Jérémie Bennequin, Les Ommes

L” ‘ôteur” en a de bonnes

Jouant avec sa jaquette sur un pla­giat reven­di­qué comme tel des livres des Edi­tions de Minuit (on verra plus loin pour­quoi), ce livre pro­pose un nou­veau type d’effacement dif­fé­rent de ceux qu’il pra­tique habi­tuel­le­ment.
Appa­rem­ment, ce livre d’artiste res­semble à un cata­logue de dif­fé­rents types de gommes. Mais la jaquette indique une autre voix de même que le titre tron­qué : il rap­pelle le roman (presque poli­cier) d’Alain Robbe-Grillet, Les Gommes aux Edi­tions de Minuit.

Sur la page de garde, Les gommes sont pho­to­gra­phiées, fron­ta­le­ment, tels des hommes. Lle “h” étant aspiré peut dis­pa­raître. Mais il ne faut pas s’arrêter à l’enveloppe : il existe dans le livre une his­toire der­rière ces gommes en un dia­logue entre le visuel et l’écrit.
Et les mots qui s’effacent a priori au pro­fit des images leur attri­buent leur “légende”.

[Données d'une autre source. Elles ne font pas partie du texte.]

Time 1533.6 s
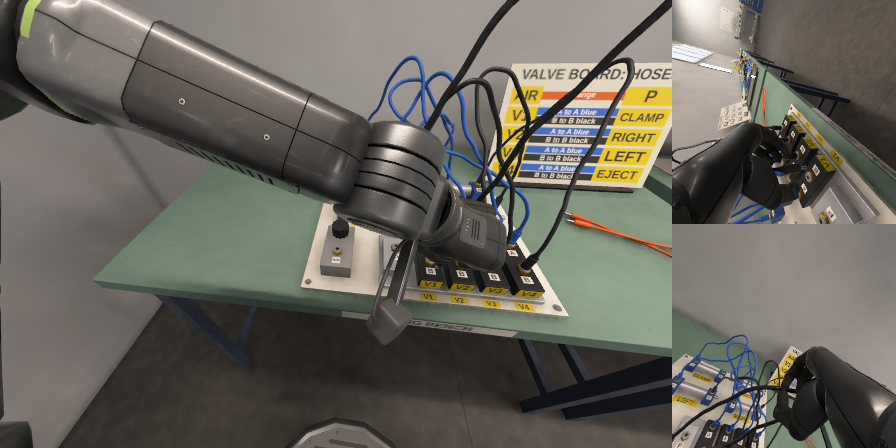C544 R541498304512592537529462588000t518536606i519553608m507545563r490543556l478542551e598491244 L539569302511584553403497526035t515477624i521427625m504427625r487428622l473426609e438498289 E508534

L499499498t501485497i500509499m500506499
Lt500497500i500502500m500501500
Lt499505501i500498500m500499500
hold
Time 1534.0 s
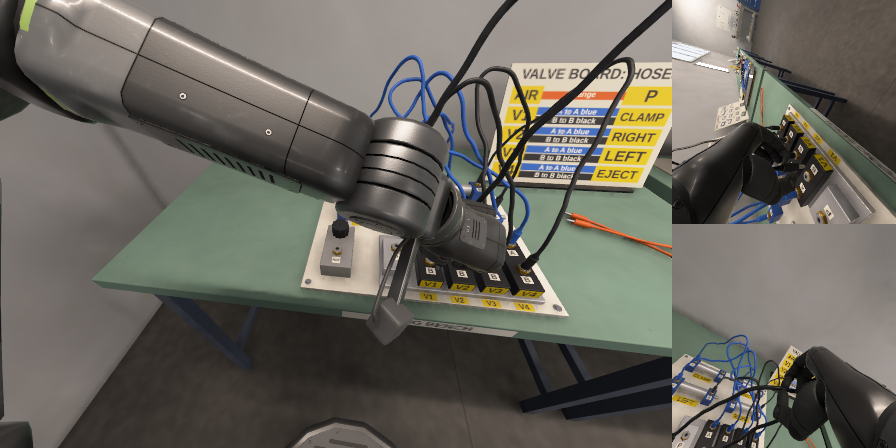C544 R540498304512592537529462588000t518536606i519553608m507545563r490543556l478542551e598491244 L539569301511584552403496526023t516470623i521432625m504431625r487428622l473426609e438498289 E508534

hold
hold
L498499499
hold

Afin de réunir ses gommes et leurs his­toires, Ben­ne­quin a tra­vaillé des années pour recher­cher les bonnes pour créer une dia­lec­tique entre ces objets et les pages du livre de Robbe-Grillet. Ici, les gommes effacent les hommes (du moins le tra­vail de l’un d’entre eux et la lec­ture des autres) alors que nor­ma­le­ment l’inverse est plus plau­sible.
Elles le font comme à l’insu de leur plein gré. Ce qui est après tout nor­mal pour ce spé­cia­liste des effa­ce­ments scripturaux.

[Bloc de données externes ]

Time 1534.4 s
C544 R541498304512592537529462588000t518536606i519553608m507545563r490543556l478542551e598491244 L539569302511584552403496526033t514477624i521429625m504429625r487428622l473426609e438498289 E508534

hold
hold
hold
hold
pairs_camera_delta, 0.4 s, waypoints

Mais à l’effacement clas­sique chez un tel “ôteur” d’un texte-source dont la tex­ture est tri­tu­rée pour dis­pa­raître, ici il n’existe pas de gom­mage à pro­pre­ment par­ler. Ce qui n’empêche pas l’apparition d’une autre sorte de vide.
Certes, les petits blocs colo­rés des gommes sur les pages impri­mées ne laissent pas le corps du texte-support tota­le­ment indemne : demeure tou­jours une zone cachée par la pré­sence de l’objet.

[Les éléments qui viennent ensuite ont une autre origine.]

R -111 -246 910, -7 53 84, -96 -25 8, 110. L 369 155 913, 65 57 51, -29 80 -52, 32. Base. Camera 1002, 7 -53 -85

Néan­moins, ce n’est plus l’action de gom­mer mais l’ustensile de pape­te­rie lui-même qui pèse sur le texte en le cachant. Dès lors, des pages res­semblent plus à des pré­sen­toirs ou comme l’écrit l’auteur de “petits autels d’un sacri­fice à venir”.
D’où ici un déca­lage pour la créa­tion d’un roman d’anticipation : le gom­mage est à venir. Celui des gommes par l’action des hommes, ce qui prouve ce que Ben­ne­quin annonce : “En somme les hommes sont comme des gommes”. Et comme elles, ils s’effacent et sur­tout disparaissent.

jean-paul gavard-perret

Jéré­mie Ben­ne­quin, Les Ommes, Manuella édi­tions, Paris, 2022, 270 p.